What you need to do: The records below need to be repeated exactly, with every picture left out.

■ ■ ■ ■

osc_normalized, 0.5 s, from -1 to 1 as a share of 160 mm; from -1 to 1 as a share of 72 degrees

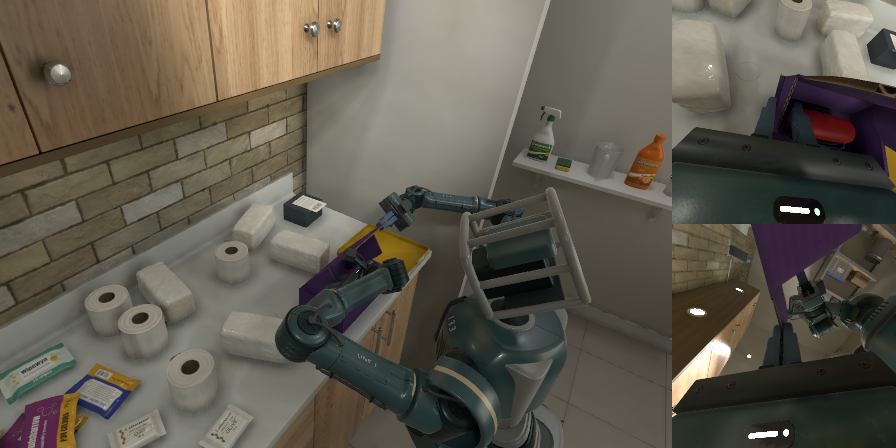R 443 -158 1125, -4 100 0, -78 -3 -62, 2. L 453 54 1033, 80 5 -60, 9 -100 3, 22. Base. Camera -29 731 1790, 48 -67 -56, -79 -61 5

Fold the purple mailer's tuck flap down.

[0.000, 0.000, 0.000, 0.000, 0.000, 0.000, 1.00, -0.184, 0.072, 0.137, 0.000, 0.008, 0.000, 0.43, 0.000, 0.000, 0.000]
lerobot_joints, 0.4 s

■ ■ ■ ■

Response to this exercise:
osc_normalized, 0.5 s, from -1 to 1 as a share of 160 mm; from -1 to 1 as a share of 72 degrees

R 443 -158 1125, -4 100 0, -78 -3 -62, 2. L 453 54 1033, 80 5 -60, 9 -100 3, 22. Base. Camera -29 731 1790, 48 -67 -56, -79 -61 5

Fold the purple mailer's tuck flap down.

[0.000, 0.000, 0.000, 0.000, 0.000, 0.000, 1.00, -0.184, 0.072, 0.137, 0.000, 0.008, 0.000, 0.43, 0.000, 0.000, 0.000]
lerobot_joints, 0.4 s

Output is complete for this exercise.